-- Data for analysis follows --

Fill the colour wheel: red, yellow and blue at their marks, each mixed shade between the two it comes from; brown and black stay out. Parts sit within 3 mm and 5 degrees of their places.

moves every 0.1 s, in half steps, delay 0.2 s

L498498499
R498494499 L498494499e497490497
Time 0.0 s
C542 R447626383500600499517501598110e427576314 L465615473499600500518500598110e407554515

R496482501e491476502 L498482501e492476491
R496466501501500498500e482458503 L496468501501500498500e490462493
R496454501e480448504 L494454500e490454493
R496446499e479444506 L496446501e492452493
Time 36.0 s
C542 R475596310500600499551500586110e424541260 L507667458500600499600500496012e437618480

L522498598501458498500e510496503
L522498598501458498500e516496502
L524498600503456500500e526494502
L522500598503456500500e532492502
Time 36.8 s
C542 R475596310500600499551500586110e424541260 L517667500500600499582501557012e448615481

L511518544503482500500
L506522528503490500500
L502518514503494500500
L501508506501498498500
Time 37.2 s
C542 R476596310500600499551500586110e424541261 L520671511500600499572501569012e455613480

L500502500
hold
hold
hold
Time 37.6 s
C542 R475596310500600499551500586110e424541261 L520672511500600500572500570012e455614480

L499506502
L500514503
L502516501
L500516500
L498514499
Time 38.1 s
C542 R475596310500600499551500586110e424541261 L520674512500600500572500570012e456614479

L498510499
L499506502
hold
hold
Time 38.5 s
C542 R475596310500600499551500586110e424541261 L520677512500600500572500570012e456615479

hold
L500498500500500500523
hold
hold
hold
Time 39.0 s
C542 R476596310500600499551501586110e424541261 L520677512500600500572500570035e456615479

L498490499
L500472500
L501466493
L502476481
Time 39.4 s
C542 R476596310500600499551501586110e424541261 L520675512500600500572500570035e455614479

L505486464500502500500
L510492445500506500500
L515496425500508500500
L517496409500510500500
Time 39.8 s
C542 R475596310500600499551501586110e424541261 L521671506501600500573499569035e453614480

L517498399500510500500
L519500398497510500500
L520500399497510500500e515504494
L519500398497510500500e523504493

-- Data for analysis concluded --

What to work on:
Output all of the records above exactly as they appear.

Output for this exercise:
Fill the colour wheel: red, yellow and blue at their marks, each mixed shade between the two it comes from; brown and black stay out. Parts sit within 3 mm and 5 degrees of their places.

moves every 0.1 s, in half steps, delay 0.2 s

L498498499
R498494499 L498494499e497490497
Time 0.0 s
C542 R447626383500600499517501598110e427576314 L465615473499600500518500598110e407554515

R496482501e491476502 L498482501e492476491
R496466501501500498500e482458503 L496468501501500498500e490462493
R496454501e480448504 L494454500e490454493
R496446499e479444506 L496446501e492452493
Time 36.0 s
C542 R475596310500600499551500586110e424541260 L507667458500600499600500496012e437618480

L522498598501458498500e510496503
L522498598501458498500e516496502
L524498600503456500500e526494502
L522500598503456500500e532492502
Time 36.8 s
C542 R475596310500600499551500586110e424541260 L517667500500600499582501557012e448615481

L511518544503482500500
L506522528503490500500
L502518514503494500500
L501508506501498498500
Time 37.2 s
C542 R476596310500600499551500586110e424541261 L520671511500600499572501569012e455613480

L500502500
hold
hold
hold
Time 37.6 s
C542 R475596310500600499551500586110e424541261 L520672511500600500572500570012e455614480

L499506502
L500514503
L502516501
L500516500
L498514499
Time 38.1 s
C542 R475596310500600499551500586110e424541261 L520674512500600500572500570012e456614479

L498510499
L499506502
hold
hold
Time 38.5 s
C542 R475596310500600499551500586110e424541261 L520677512500600500572500570012e456615479

hold
L500498500500500500523
hold
hold
hold
Time 39.0 s
C542 R476596310500600499551501586110e424541261 L520677512500600500572500570035e456615479

L498490499
L500472500
L501466493
L502476481
Time 39.4 s
C542 R476596310500600499551501586110e424541261 L520675512500600500572500570035e455614479

L505486464500502500500
L510492445500506500500
L515496425500508500500
L517496409500510500500
Time 39.8 s
C542 R475596310500600499551501586110e424541261 L521671506501600500573499569035e453614480

L517498399500510500500
L519500398497510500500
L520500399497510500500e515504494
L519500398497510500500e523504493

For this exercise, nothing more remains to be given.